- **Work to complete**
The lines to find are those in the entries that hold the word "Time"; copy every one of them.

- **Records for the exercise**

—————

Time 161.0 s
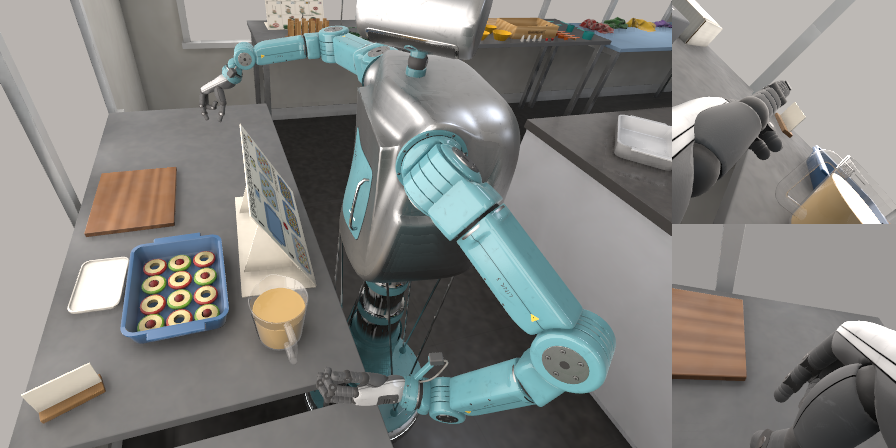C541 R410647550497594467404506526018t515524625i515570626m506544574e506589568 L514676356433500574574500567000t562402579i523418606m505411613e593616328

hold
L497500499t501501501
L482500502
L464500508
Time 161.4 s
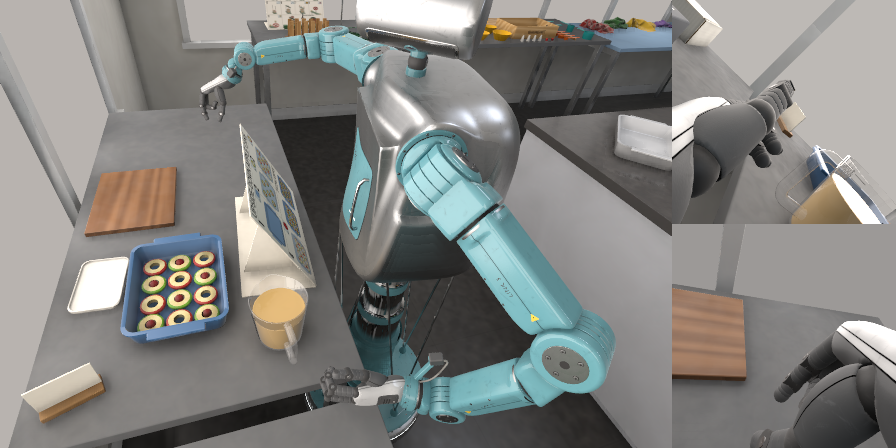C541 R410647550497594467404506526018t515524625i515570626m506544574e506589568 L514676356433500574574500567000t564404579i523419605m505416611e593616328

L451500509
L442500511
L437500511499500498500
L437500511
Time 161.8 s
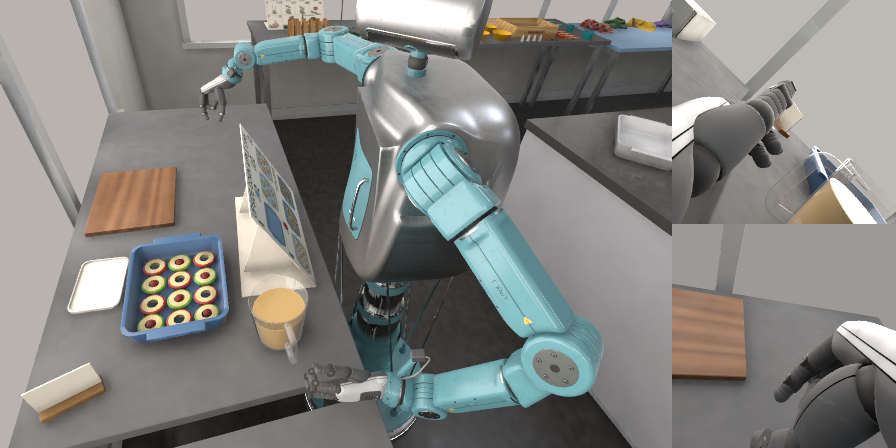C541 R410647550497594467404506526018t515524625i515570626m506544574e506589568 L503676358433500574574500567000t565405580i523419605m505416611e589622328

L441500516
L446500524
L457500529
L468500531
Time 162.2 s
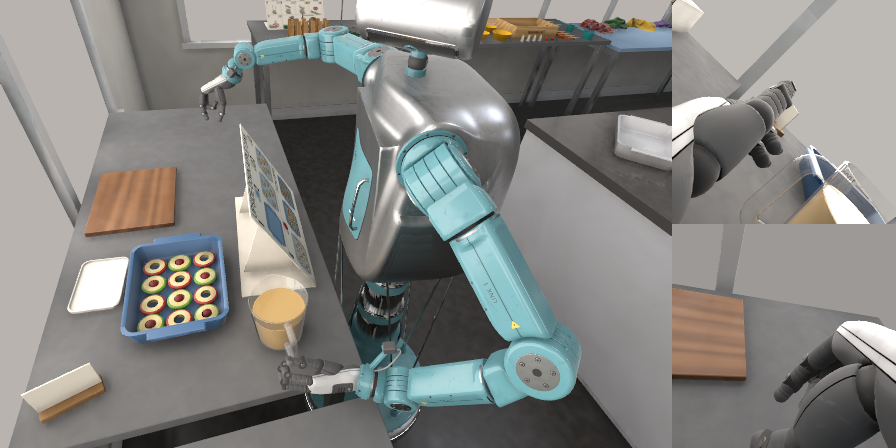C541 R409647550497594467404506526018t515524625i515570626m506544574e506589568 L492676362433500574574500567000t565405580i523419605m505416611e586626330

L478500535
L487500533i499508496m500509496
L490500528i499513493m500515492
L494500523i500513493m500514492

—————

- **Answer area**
Time 161.0 s
Time 161.4 s
Time 161.8 s
Time 162.2 s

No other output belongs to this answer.